A cross compiler is a compiler capable of creating executable code for a platform other than the one on which the compiler is running. For example, a compiler that runs on a PC but generates code that runs on an Android smartphone is a cross compiler.

A cross compiler is useful to compile code for multiple platforms from one development host.

Normally, when you compile on x86_64 architecture, you run the program on x86_64. But Void Linux supports more than x86_64, it supports a lot of architectures and even two libc implementations, glibc and musl. All of these are incompatible with each other by default.

How does Void Linux support all of these? Does it have a dedicated build server for each architecture?

No! It has just x86_64 and it cross-compiles to all other architectures.

Note that there are some specific architectures for which you don’t have to (and you shouldn’t) cross-compile.

The one rule of cross-compiling is that you cannot execute what you build. When your host (your computer) is x86_64 and you are cross-compiling to let’s say armv6l, the compiled result can be executed only on armv6l, not on x86_64 (unless you use QEMU, but that method cannot be used everywhere).

Sometimes the build system tries to run what it compiles. Software using such build systems is not cross-compilation friendly. Such build systems have to be patched to allow cross-compilation. This requires knowledge of the package’s build system and a basic understanding of the program’s structure. This isn’t trivial to solve, it depends on the size of the program and the complexity of its build system, but it’s doable.

How does cross-compilation work?

This describes the cross-compilation of C/C++ code. Other programming languages can do it differently, but as you will soon learn, it doesn’t actually matter in xbps-src.

Cross-compilation works pretty much the same as normal compilation, but a cross compiler must be used instead of a normal one.
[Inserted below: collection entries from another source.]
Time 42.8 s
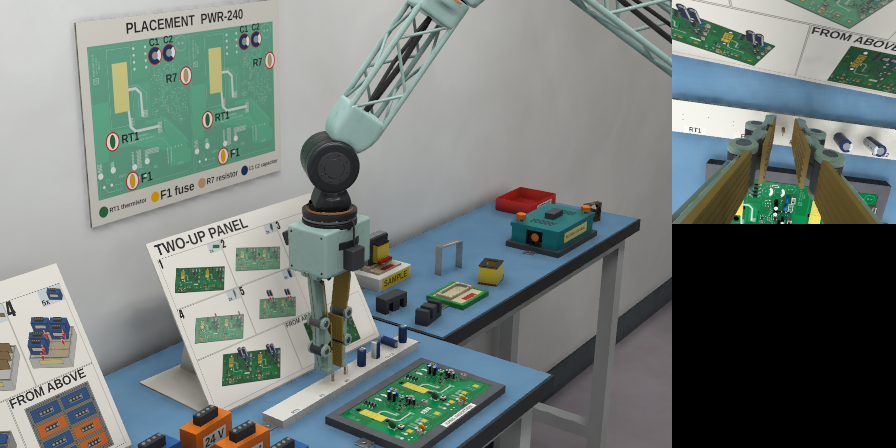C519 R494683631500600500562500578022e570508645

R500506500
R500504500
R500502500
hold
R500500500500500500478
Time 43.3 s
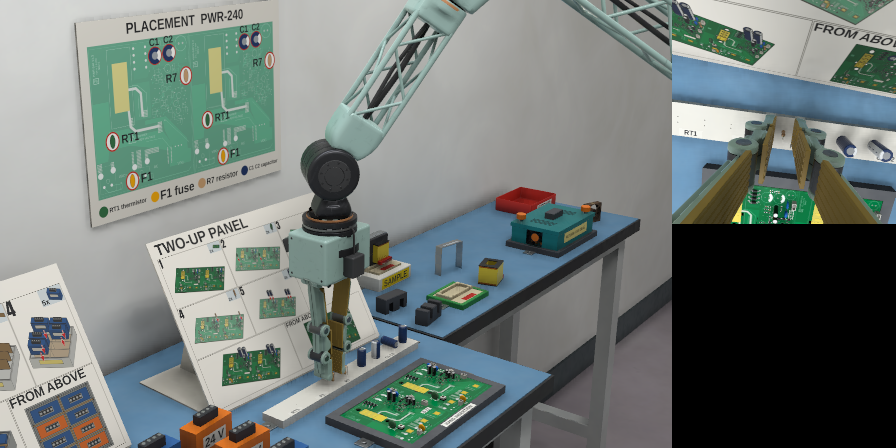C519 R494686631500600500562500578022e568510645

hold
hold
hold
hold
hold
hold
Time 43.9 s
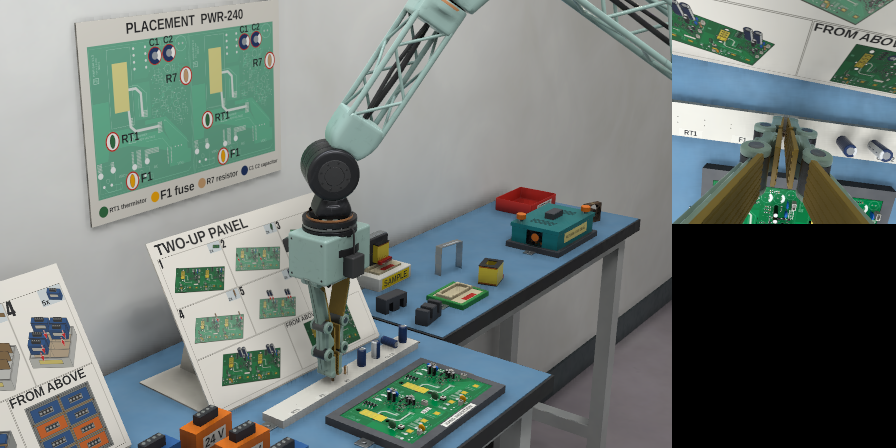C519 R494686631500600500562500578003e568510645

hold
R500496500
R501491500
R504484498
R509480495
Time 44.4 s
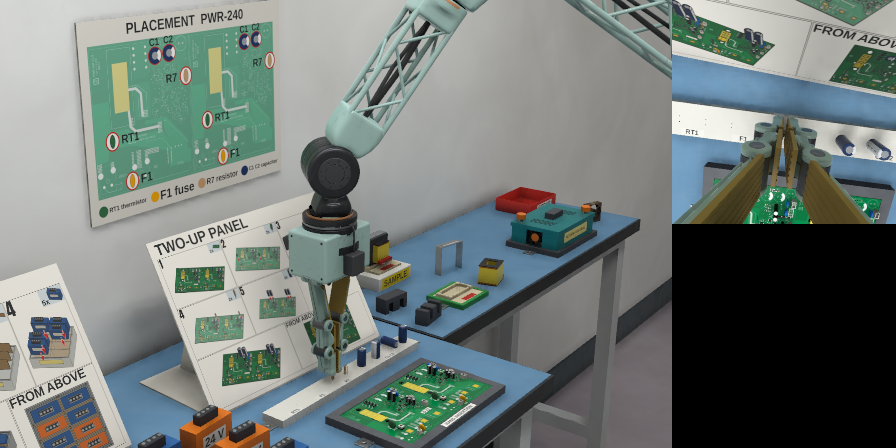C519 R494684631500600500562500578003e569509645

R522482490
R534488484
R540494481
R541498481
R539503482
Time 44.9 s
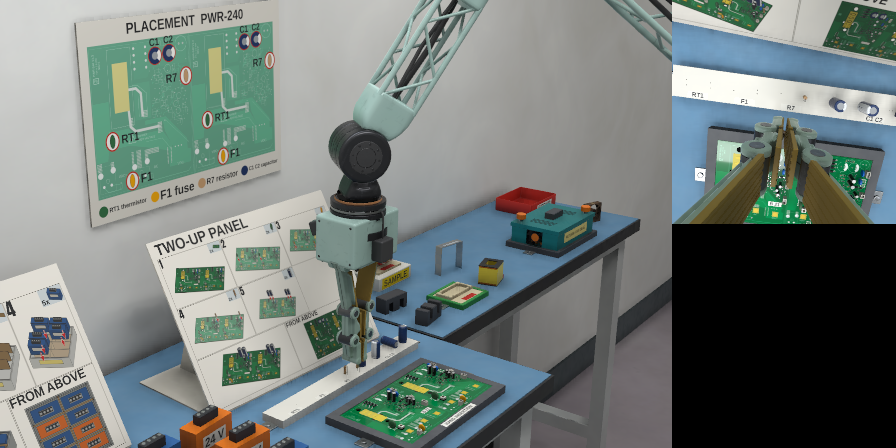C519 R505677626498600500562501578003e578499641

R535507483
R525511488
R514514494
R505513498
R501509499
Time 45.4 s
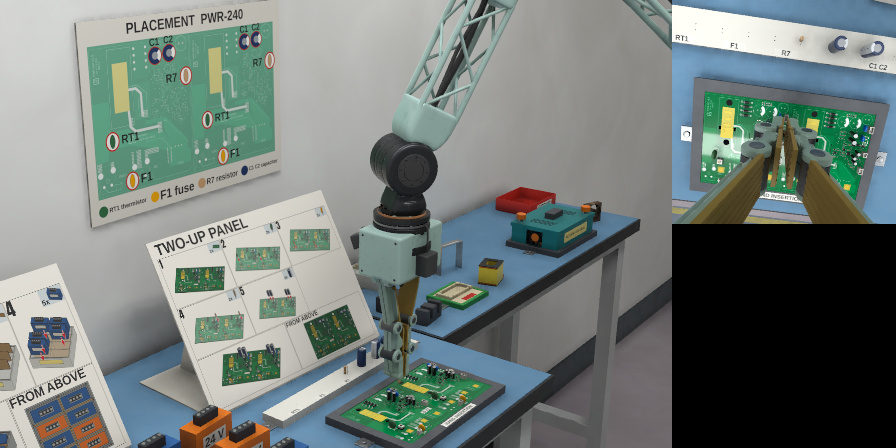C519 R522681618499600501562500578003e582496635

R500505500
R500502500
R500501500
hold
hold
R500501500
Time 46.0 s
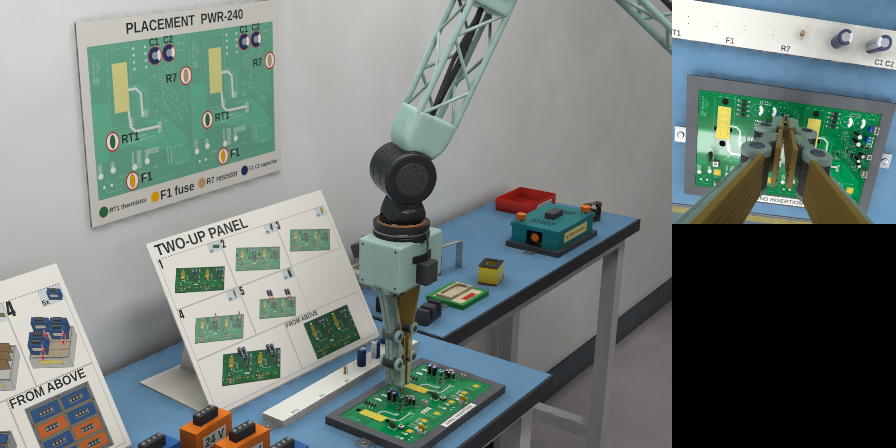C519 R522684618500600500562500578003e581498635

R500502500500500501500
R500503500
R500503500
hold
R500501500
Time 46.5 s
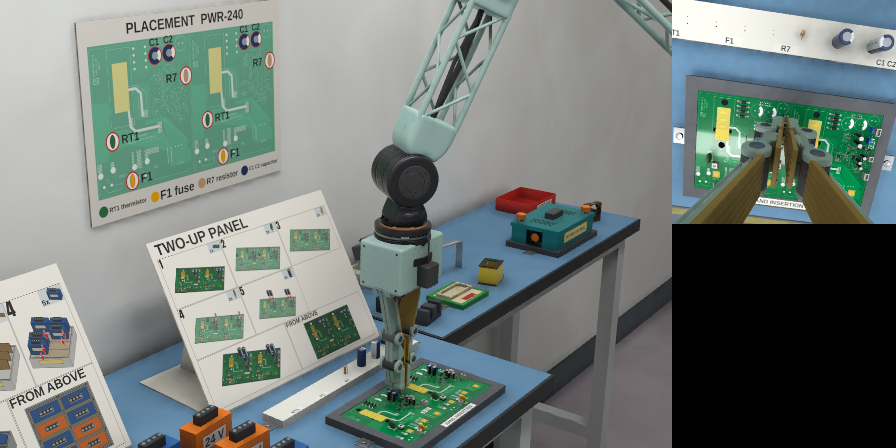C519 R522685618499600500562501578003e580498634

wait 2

Void Linux provides many cross compilers in the cross-* packages.

You might wonder how can you modify the j4-dmenu-desktop template to support these cross- packages. But you do not have to, xbps-src does it for you if you let it. It is handled by build styles.

Build styles

Most programs use a build system like CMake, Meson, Make, Cargo etc. All of these provide a way to build and install things.

All packages using CMake follow a pretty much identical build process. A builddir is created, cmake -DCMAKE_INSTALL_PREFIX=/usr .. is run, then make builds the project and make install installs it.

Because it is repetitive, xbps-src provides a way to do it for you. This is handled using a build style.

Build styles are set with the build_style variable. All available build styles are at common/build-style/. They are described in the Manual.

Build scripts override several build phases by providing appropriate do_<phase>() functions.

But the build process for every CMake package isn’t identical. There are some small differences. To tweak the build style, you can set variables provided by the build style. Each build style can provide some configuration variables. They are described in the appropriate section of the Manual.

If that isn’t enough, you can always override pre_<phase>() and post_<phase>() functions. If you choose to define your own do_<phase>() functions that would conflict with the ones provided by the build style, functions defined in your template take precedence.

These build styles do much more than cmake ... They handle the aforementioned /usr prefix and they even handle cross-compilation. Then there are some Void-specific things that you thanks to build styles don’t even have to know nor care about, because the build styles handle it for you.

Build styles also add necessary dependencies for them to function7. This means that we can remove cmake from hostmakedepends.

How to cross-compile?

Instead of

./xbps-src pkg j4-dmenu-desktop

you run

./xbps-src -a <ARCH> pkg j4-dmenu-desktop

This will download a cross-* cross compiler if appropriate and it will set some xbps-src configuration variables. The build style will then adapt to them.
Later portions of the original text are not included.